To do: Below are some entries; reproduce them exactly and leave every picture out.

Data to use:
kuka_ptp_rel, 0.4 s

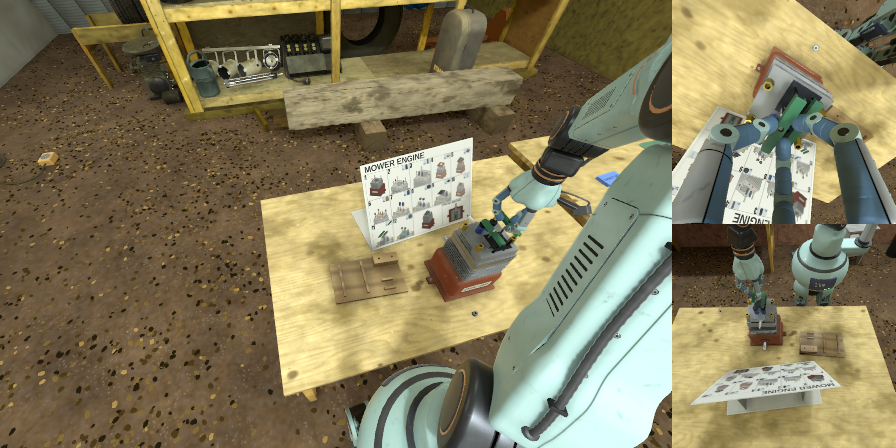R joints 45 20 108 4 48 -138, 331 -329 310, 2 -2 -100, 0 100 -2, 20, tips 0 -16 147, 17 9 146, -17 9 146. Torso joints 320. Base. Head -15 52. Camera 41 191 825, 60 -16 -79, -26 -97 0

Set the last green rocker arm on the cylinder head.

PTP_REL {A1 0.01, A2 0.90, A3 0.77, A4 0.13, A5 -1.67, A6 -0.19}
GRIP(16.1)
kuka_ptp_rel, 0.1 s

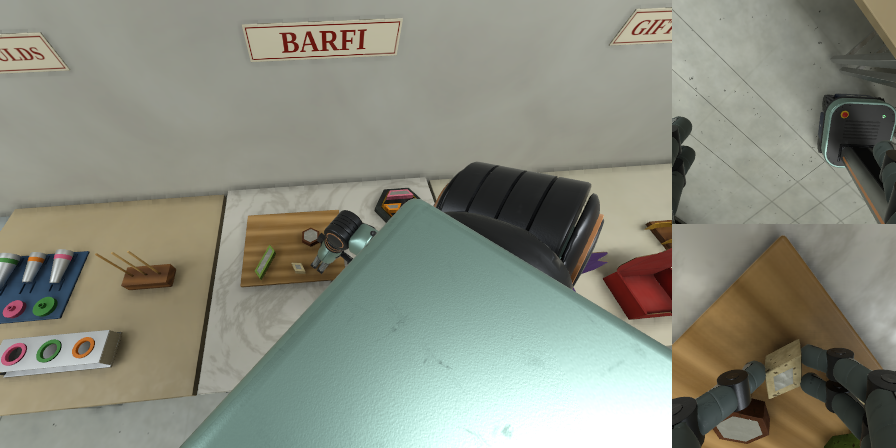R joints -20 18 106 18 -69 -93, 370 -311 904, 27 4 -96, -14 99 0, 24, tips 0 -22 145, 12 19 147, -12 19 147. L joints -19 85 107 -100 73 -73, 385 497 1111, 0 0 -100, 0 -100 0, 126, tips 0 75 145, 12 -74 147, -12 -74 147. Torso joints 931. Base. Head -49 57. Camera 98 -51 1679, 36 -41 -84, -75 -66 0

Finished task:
kuka_ptp_rel, 0.4 s

R joints 45 20 108 4 48 -138, 331 -329 310, 2 -2 -100, 0 100 -2, 20, tips 0 -16 147, 17 9 146, -17 9 146. Torso joints 320. Base. Head -15 52. Camera 41 191 825, 60 -16 -79, -26 -97 0

Set the last green rocker arm on the cylinder head.

PTP_REL {A1 0.01, A2 0.90, A3 0.77, A4 0.13, A5 -1.67, A6 -0.19}
GRIP(16.1)
kuka_ptp_rel, 0.1 s

R joints -20 18 106 18 -69 -93, 370 -311 904, 27 4 -96, -14 99 0, 24, tips 0 -22 145, 12 19 147, -12 19 147. L joints -19 85 107 -100 73 -73, 385 497 1111, 0 0 -100, 0 -100 0, 126, tips 0 75 145, 12 -74 147, -12 -74 147. Torso joints 931. Base. Head -49 57. Camera 98 -51 1679, 36 -41 -84, -75 -66 0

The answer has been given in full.